[Date Prev]
| [Thread Prev]
| [Thread Next]
| [Date Next]
--
[Date Index]
| [Thread Index]
Re: [xml-dev] The association of SOA with SOAP, and to the inevitable endsof religious wars
- From: noah_mendelsohn@us.ibm.com
- To: "bryan rasmussen" <rasmussen.bryan@gmail.com>
- Date: Wed, 5 Dec 2007 17:46:04 -0500
Bryan Rasmussen writes:
> It don't think it translates well to document literal requirements,
> and as noted it is a binding for RPC only right?
Not quite. SOAP works great with document literal. Think of that stock
quote example: you can return the price of the stock using any reasonable
XML <soap:body> element you like. The reason RPC is discussed explicitly
is that using GET appears to present a particular challenge if your
original mindset was to try and implement an RPC like:
returnedStockPrice = stockPrice(company="ibm", date="20071204");
The section you're referring to suggests that you might to do a GET to a
URI along the lines of:
http://example.org/stockprices?company=ibm+date=20071204
So, the GET support works either way; in the case of RPC, you have to
decide that parameters that would have been encoded in the SOAP Request
body will instead be in the URI designating the resource.

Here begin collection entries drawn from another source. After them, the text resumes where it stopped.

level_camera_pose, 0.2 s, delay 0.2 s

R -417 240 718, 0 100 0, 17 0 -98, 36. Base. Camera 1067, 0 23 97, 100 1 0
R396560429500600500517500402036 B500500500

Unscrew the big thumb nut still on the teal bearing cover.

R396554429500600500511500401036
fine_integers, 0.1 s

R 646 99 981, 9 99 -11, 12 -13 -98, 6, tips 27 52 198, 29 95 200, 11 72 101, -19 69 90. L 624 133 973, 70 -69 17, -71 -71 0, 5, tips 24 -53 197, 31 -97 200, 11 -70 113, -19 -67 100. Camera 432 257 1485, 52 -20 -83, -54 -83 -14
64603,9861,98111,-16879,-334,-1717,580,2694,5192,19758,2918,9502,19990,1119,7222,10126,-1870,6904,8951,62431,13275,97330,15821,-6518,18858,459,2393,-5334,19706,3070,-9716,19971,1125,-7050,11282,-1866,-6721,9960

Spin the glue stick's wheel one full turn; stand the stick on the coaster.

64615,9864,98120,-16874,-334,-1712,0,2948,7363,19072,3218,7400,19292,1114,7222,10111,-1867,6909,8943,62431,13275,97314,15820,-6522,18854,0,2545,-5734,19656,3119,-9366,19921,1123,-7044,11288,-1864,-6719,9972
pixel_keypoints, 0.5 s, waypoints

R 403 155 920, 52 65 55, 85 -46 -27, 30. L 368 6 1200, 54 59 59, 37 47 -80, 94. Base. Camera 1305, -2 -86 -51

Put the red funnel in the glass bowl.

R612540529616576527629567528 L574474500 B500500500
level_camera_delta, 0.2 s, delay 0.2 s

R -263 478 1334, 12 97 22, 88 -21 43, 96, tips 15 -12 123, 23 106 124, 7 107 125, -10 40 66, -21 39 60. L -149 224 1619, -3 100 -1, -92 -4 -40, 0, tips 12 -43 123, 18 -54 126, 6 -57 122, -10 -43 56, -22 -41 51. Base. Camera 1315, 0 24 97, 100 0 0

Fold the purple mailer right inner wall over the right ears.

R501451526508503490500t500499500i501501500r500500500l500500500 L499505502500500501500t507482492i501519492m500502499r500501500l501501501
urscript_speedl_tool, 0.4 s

BTW: I understand that you were not at any point intending to be
inflamatory. However, as several people have pointed out, when you say
"with REST the winner" that is at best a pretty extreme
oversimplification. There are communities in which REST is winning
(often for good reason), many in which SOAP is winning (arguably for good
reason at least some of the time), and no doubt players on both sides of
the question who don't understand the tradeoffs as well as they might. So,
that makes it a bit harder to take the announcement of a winner as a joke,
because the appropriate balance between REST and WS* remains a point of
discussion within the community, and some of us have been working hard to
make that a calmer and more reflective discussion all around. I
understand that is your goal too, but I hope you can see why some of us
weren't happy with your original note.
Noah
--------------------------------------
Noah Mendelsohn
IBM Corporation
One Rogers Street
Cambridge, MA 02142
1-617-693-4036
--------------------------------------
[Date Prev]
| [Thread Prev]
| [Thread Next]
| [Date Next]
--
[Date Index]
| [Thread Index]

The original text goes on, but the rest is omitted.